So here we are, summer winding down on the Front Range, cone flowers peaked,

 
wildflowers in the mountains a memory, and I’m coming to our 40-year Arapahoe High School reunion. Back then we’d come off a state championship in football in 1970. Unfortunately, we were far from state in the ’71 season—don’t I know. The summer of ’72 cruised in. Mark Spitz won a record seven gold medals at the summer Olympics. Then he was asked to leave the Olympics early because he was Jewish, after our first big taste of terrorism, the Munich massacre, overshadowed the games with Israeli athletes kidnapped. It only took thirty-six years for Michael Phelps to beat that record. I got fat, got white hair, my football knee doesn’t bend, and my ear hairs are out of control.
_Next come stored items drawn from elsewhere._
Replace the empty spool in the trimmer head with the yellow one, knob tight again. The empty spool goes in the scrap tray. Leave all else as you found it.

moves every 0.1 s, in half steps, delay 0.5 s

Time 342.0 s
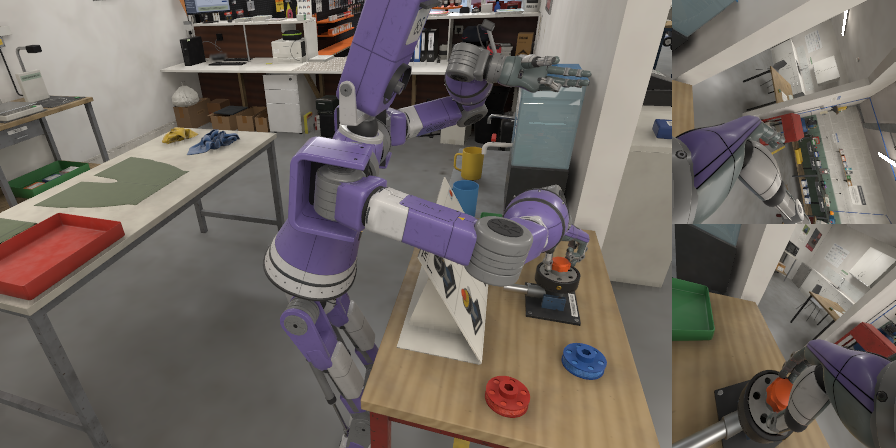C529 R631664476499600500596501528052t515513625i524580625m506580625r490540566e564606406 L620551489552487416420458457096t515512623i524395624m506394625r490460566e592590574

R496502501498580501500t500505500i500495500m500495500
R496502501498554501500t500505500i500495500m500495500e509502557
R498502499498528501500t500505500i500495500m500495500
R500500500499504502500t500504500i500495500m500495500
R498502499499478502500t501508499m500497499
Okay, not quite that bad, though it feels that way at times.

In 1972 we worried about a scholarship to college, or would we get drafted to Vietnam. Some already had a scholarship: football to Colorado University or Colorado State University; academic to Notre Dame. Some knew they would not graduate from high school. But the rest of our lives would be on us soon. We had to make plans.

What has happened to the rest of your life? Do you want to share that with others? This reunion is a way of reconnecting, completing at least one circle of life. Funny how things come around. I remember a guy, who I fist-fought in grade school, then later he was a friend and a revered teammate in high school basketball. He passed the ball to me; I passed the ball to him. Maybe I’ll see him.
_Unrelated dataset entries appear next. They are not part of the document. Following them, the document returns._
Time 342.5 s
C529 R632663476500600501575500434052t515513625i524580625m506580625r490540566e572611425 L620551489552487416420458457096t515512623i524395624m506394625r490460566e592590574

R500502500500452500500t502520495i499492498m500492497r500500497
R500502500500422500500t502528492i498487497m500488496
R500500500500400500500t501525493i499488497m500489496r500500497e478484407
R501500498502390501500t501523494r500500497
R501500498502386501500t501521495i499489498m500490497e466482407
Do you remember your concerns in high school? Who would go to prom with? Would your zits ever go away? Would you pass the course in history? How could you ever finish that English term paper before the end of the week?

Times were different. I took the bus to school or walked a mile through the cemetery unconcerned that a madman would hijack the bus or a pervert would kidnap me. I could even take in the latest movie, The Godfather, or Jeremiah Johnson, and not worry that a guy dressed as a mobster would come in the theater and open up with his tommy gun.
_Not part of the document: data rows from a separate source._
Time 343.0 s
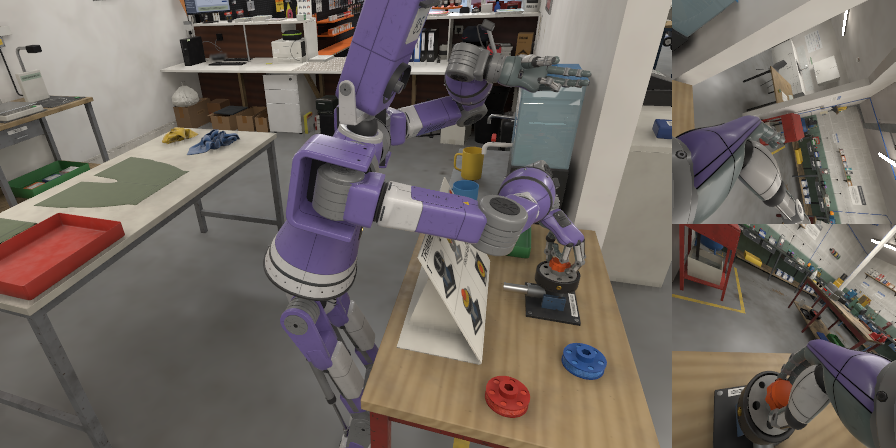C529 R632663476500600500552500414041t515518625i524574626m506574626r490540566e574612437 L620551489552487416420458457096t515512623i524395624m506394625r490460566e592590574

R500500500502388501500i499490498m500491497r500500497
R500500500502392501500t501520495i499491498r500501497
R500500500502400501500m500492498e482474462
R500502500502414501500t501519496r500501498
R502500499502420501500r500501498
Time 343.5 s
Did you need thick leather gloves to come to grips with your life then; maybe now; or the in between spots? Can you remember? Do you care to? I have a medical school classmate who does not even know his son, and will soon die of Alzheimer’s. Remembering can be a good thing.

I knew a girl in junior high, but only tangentially as the pretty locker partner of my girlfriend. In high school I dated that pretty locker partner. Then, she became my locker partner for life, my wife. We’ve been married for 36 years, had children and now a grandson. My grandson will not likely go to Arapaho High School, but, if I live another thirteen years, I will reconnect with high school ways, through him. I will see him grow through things I did, or didn’t. I hope to have more time with my grandson than with my own children. I was too busy to really enjoy their high school experience. Friends, work, make money, all those things vacuumed my time away forever.

Now we have different worries. Will the fracking going on in what used to be a free space behind my house contaminate the best-tasting water in the world? Will my daughter ever be able to buy a home since the average price of homes has gone up ten times—$27,500 in1972 to $275,000 now—and the average salary of a elementary teacher has only gone up four times from $12,200 to $50,000 a year. Will my grandson see the mountains as my son and I did when we camped in Rocky Mountain National Park?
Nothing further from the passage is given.